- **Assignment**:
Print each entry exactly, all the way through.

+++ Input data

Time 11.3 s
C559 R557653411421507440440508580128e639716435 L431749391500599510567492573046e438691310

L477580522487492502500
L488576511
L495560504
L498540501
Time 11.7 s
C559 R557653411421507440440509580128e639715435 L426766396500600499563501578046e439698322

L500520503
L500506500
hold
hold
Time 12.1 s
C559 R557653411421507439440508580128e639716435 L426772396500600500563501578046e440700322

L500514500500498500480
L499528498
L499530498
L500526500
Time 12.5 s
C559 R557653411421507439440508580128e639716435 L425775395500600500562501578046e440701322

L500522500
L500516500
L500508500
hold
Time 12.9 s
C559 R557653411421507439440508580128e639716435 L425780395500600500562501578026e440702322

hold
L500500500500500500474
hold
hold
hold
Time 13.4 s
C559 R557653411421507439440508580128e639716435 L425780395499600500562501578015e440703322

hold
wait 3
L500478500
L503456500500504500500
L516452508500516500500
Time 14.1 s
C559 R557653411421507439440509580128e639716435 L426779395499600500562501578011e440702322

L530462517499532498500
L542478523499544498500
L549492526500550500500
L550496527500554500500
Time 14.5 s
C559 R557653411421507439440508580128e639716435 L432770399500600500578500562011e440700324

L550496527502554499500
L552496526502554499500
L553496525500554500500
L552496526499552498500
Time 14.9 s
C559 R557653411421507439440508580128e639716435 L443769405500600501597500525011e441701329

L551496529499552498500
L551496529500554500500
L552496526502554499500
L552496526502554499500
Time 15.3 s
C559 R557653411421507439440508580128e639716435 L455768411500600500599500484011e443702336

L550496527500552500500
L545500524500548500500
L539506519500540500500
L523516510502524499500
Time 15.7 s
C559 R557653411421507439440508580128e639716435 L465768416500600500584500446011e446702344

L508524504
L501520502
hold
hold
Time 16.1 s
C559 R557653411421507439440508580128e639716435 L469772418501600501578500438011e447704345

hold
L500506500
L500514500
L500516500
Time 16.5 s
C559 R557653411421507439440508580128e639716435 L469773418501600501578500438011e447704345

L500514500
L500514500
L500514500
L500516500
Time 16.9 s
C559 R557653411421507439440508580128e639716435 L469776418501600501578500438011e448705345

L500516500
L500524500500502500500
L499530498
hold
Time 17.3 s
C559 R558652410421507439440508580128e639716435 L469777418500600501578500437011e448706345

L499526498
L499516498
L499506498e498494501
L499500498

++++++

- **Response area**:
Time 11.3 s
C559 R557653411421507440440508580128e639716435 L431749391500599510567492573046e438691310

L477580522487492502500
L488576511
L495560504
L498540501
Time 11.7 s
C559 R557653411421507440440509580128e639715435 L426766396500600499563501578046e439698322

L500520503
L500506500
hold
hold
Time 12.1 s
C559 R557653411421507439440508580128e639716435 L426772396500600500563501578046e440700322

L500514500500498500480
L499528498
L499530498
L500526500
Time 12.5 s
C559 R557653411421507439440508580128e639716435 L425775395500600500562501578046e440701322

L500522500
L500516500
L500508500
hold
Time 12.9 s
C559 R557653411421507439440508580128e639716435 L425780395500600500562501578026e440702322

hold
L500500500500500500474
hold
hold
hold
Time 13.4 s
C559 R557653411421507439440508580128e639716435 L425780395499600500562501578015e440703322

hold
wait 3
L500478500
L503456500500504500500
L516452508500516500500
Time 14.1 s
C559 R557653411421507439440509580128e639716435 L426779395499600500562501578011e440702322

L530462517499532498500
L542478523499544498500
L549492526500550500500
L550496527500554500500
Time 14.5 s
C559 R557653411421507439440508580128e639716435 L432770399500600500578500562011e440700324

L550496527502554499500
L552496526502554499500
L553496525500554500500
L552496526499552498500
Time 14.9 s
C559 R557653411421507439440508580128e639716435 L443769405500600501597500525011e441701329

L551496529499552498500
L551496529500554500500
L552496526502554499500
L552496526502554499500
Time 15.3 s
C559 R557653411421507439440508580128e639716435 L455768411500600500599500484011e443702336

L550496527500552500500
L545500524500548500500
L539506519500540500500
L523516510502524499500
Time 15.7 s
C559 R557653411421507439440508580128e639716435 L465768416500600500584500446011e446702344

L508524504
L501520502
hold
hold
Time 16.1 s
C559 R557653411421507439440508580128e639716435 L469772418501600501578500438011e447704345

hold
L500506500
L500514500
L500516500
Time 16.5 s
C559 R557653411421507439440508580128e639716435 L469773418501600501578500438011e447704345

L500514500
L500514500
L500514500
L500516500
Time 16.9 s
C559 R557653411421507439440508580128e639716435 L469776418501600501578500438011e448705345

L500516500
L500524500500502500500
L499530498
hold
Time 17.3 s
C559 R558652410421507439440508580128e639716435 L469777418500600501578500437011e448706345

L499526498
L499516498
L499506498e498494501
L499500498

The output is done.